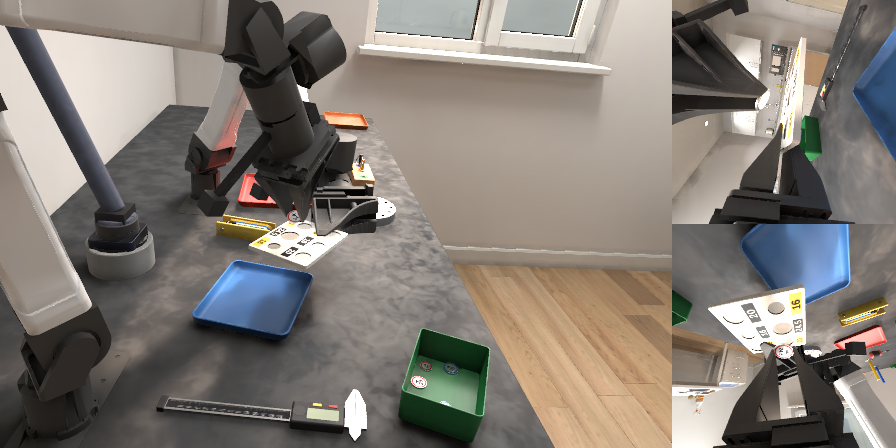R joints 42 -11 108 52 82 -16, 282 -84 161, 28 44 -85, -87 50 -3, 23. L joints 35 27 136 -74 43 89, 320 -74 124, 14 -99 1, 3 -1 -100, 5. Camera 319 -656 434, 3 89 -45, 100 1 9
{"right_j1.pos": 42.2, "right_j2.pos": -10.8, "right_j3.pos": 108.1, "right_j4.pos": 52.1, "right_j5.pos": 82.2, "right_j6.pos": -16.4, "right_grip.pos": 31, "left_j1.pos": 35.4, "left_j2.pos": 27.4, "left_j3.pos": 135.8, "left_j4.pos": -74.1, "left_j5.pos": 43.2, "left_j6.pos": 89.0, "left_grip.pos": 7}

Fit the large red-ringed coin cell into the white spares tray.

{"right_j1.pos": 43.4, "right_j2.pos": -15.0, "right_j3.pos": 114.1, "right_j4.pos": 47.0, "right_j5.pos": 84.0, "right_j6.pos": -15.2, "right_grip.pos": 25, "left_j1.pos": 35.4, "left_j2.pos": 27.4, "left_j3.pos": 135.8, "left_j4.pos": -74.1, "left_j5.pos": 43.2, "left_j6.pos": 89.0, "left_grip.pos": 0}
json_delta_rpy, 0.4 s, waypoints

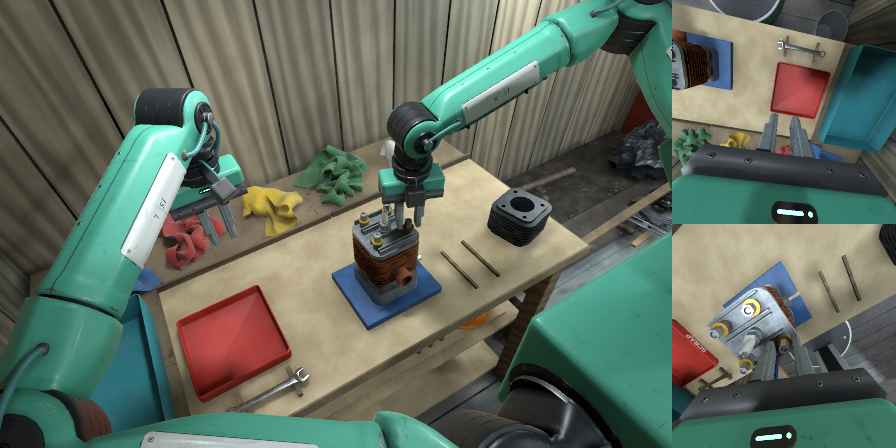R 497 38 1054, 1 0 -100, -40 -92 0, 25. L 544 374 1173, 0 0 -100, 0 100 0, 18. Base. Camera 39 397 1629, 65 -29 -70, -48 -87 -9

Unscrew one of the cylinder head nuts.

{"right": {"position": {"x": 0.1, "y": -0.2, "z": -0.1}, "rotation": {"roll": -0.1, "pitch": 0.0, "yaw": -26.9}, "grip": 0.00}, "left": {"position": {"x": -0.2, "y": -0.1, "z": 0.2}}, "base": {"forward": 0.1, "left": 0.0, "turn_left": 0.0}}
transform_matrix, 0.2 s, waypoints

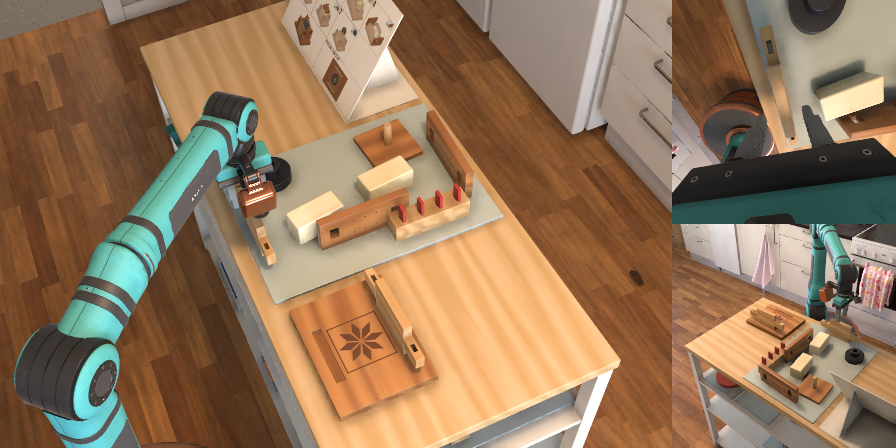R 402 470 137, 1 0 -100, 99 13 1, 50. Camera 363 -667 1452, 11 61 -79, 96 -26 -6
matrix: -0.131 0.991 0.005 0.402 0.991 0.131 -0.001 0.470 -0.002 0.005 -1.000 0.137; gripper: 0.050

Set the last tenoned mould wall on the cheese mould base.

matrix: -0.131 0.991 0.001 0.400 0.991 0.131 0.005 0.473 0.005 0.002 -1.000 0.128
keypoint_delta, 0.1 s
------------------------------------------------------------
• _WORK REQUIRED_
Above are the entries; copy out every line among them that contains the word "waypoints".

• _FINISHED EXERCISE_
json_delta_rpy, 0.4 s, waypoints
transform_matrix, 0.2 s, waypoints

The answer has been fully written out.